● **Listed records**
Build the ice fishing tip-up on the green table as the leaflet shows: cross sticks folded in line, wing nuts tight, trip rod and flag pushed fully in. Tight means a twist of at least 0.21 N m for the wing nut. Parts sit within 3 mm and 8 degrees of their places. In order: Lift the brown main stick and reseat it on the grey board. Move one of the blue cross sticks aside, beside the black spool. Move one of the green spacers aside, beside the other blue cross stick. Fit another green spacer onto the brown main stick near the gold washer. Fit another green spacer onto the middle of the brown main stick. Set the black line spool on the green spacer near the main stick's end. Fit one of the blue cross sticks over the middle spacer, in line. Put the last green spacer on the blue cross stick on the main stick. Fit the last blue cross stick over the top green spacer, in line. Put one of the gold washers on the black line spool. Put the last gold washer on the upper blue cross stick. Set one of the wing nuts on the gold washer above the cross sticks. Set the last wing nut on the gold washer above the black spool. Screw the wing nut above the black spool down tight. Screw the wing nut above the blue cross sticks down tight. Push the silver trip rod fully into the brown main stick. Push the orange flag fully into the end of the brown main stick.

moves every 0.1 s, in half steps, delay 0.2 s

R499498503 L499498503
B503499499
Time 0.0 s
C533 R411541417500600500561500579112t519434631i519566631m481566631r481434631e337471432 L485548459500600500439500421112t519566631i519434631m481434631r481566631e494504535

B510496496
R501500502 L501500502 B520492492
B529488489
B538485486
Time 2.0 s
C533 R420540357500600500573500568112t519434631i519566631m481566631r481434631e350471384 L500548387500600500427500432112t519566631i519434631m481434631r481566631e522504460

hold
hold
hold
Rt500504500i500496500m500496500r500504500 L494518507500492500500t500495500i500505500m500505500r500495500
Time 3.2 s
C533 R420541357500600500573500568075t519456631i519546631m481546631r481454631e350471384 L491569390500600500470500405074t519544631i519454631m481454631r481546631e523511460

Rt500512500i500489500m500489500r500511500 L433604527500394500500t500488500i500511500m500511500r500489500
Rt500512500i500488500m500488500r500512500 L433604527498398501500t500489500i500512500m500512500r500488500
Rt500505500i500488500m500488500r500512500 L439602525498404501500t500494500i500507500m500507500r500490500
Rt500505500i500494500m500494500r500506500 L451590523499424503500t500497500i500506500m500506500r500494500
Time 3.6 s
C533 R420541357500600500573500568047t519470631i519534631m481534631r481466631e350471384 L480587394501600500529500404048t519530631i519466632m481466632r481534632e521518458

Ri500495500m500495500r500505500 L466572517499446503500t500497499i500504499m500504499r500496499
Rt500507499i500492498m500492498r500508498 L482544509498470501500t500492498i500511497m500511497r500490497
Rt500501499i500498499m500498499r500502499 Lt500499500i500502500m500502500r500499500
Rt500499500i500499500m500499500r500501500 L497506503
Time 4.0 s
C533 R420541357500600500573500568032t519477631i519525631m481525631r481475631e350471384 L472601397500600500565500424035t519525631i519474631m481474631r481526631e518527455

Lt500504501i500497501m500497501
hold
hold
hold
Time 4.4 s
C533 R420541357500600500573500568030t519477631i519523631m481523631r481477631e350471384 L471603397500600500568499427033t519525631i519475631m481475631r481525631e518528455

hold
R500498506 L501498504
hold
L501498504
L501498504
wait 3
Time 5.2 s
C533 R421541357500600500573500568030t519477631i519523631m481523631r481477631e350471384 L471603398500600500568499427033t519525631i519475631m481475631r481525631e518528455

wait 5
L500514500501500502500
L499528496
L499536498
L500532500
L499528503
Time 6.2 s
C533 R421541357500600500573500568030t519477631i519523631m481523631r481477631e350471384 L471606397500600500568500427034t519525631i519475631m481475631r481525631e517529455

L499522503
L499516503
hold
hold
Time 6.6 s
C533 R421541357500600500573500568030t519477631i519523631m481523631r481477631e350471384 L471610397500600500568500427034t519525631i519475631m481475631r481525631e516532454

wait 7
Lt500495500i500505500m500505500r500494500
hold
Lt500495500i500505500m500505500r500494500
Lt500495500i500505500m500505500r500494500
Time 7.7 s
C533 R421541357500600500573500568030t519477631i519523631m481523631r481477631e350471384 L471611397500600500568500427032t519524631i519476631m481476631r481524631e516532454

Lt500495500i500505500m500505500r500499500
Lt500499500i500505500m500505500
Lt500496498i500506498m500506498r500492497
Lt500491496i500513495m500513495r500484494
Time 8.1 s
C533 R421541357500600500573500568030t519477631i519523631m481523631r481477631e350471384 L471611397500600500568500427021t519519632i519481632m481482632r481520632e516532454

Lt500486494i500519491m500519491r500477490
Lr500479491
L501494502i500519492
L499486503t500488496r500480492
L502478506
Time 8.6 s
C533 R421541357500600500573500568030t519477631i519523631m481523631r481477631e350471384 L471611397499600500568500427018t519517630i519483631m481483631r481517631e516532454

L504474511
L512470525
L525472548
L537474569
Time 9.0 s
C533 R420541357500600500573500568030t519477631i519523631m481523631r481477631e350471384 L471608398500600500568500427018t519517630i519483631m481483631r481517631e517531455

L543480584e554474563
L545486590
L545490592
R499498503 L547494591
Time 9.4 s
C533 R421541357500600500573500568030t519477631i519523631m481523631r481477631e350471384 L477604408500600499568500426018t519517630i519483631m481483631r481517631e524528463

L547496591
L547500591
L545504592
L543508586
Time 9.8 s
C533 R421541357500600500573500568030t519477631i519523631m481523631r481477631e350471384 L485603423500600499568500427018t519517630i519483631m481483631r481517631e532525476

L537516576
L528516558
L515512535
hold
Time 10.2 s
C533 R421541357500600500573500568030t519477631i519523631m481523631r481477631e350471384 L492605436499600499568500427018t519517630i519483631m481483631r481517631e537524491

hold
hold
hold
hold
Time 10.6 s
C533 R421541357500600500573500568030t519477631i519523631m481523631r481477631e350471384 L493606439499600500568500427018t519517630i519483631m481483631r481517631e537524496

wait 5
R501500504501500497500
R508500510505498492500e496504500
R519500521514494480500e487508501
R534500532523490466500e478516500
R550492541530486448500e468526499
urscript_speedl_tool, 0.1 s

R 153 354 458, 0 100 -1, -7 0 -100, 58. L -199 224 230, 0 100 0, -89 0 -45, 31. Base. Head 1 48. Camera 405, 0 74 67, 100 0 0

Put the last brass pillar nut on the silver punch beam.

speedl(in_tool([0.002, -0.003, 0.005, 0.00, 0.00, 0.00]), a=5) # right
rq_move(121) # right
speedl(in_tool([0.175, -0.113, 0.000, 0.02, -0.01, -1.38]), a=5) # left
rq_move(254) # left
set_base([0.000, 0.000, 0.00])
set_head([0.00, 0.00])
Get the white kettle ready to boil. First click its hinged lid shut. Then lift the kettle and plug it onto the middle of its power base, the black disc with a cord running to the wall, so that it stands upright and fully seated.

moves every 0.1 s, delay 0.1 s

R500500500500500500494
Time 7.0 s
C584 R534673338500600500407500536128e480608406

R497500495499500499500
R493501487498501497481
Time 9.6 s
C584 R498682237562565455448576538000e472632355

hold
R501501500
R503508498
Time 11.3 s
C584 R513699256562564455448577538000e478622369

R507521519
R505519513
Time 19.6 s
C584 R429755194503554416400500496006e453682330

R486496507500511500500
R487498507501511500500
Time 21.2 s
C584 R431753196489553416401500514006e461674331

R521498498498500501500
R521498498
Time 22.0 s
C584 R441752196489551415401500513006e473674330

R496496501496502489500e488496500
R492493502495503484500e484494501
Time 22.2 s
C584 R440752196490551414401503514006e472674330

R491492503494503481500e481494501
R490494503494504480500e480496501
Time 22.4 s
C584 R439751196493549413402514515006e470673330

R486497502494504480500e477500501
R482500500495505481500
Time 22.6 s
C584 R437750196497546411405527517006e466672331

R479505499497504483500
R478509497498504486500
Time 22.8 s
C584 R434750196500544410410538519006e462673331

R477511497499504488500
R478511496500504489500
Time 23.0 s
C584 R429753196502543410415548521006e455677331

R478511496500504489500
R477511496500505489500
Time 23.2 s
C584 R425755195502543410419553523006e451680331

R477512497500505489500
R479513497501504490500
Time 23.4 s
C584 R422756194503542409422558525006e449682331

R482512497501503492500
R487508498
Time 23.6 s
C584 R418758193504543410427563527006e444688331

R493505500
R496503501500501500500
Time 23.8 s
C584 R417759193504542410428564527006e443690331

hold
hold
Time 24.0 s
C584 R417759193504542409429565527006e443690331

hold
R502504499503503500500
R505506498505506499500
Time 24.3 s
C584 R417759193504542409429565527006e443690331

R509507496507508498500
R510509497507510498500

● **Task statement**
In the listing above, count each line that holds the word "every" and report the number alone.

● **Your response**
2